My customer is trying to figure out protection for a USB port that has cabling that runs connector as RS232. They want to protect against the possibility of a DC short to RS232 lines that can go down to -13.2V. I looked at a number of ESD devices and was trying to figure out how to calculate the series resistance needed to protect the ESD device from a DC short.

Is the correct method to just figure out the clamping voltage and the current that would occur. Multiply those together for a power rating and check if the part will heat above its rated temperature using the theta JA numbers? I opened a number of ESD device datasheets and none of them have a continuous current rating or anything similar to help figure this out. 

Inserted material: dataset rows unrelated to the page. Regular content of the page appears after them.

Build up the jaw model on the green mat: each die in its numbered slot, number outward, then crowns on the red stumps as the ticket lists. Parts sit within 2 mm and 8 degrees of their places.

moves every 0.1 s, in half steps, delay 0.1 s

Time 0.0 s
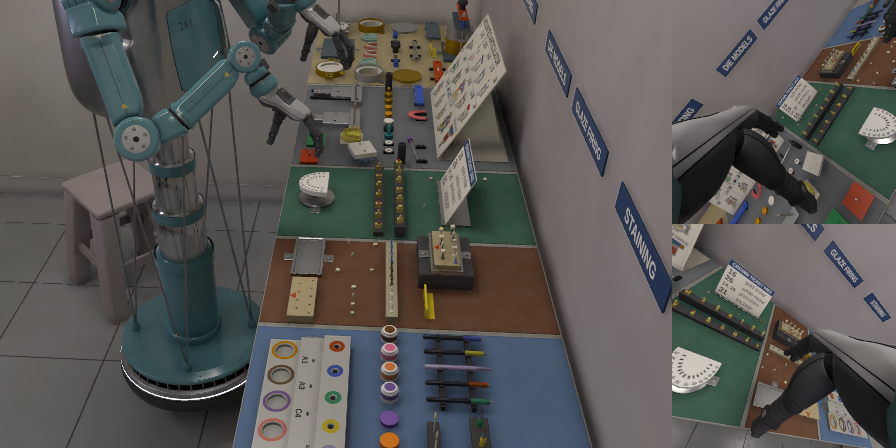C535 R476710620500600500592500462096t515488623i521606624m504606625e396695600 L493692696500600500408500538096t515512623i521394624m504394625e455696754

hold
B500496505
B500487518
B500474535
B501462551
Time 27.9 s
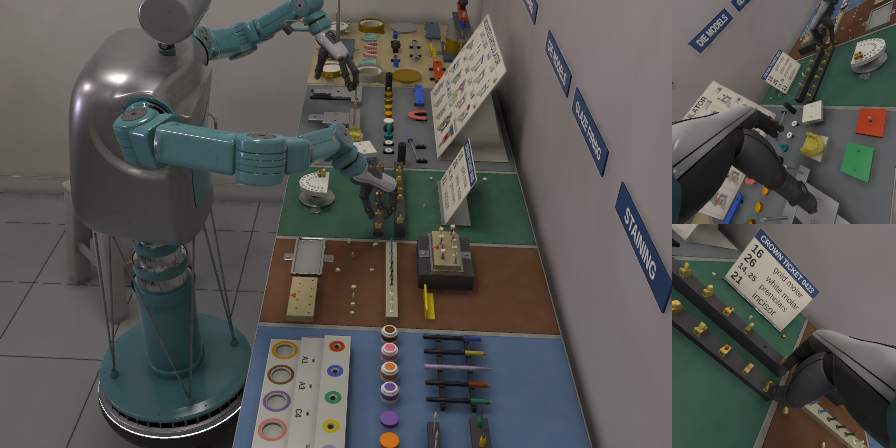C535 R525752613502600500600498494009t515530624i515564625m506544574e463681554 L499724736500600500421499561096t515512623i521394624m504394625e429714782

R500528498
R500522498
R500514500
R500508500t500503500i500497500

I am trying to protect the TS5USBC402 device which has a negative max voltage of 0.5V. So I was thinking about a unidirectional ESD device like the ESDS302 or TPD2E2U06.

Thanks in advance! 

John

  • 0
    TI__Genius 16440 points

    Hi John,

    Our ESD diodes are designed to protect from transient events (nS - µS pulse durations).They are not built to withstand being broken down over a long period of time from a static DC voltage. Once the diode is broken down, it generates a significant amount of heat as current goes through it. This will eventually cause thermal failures.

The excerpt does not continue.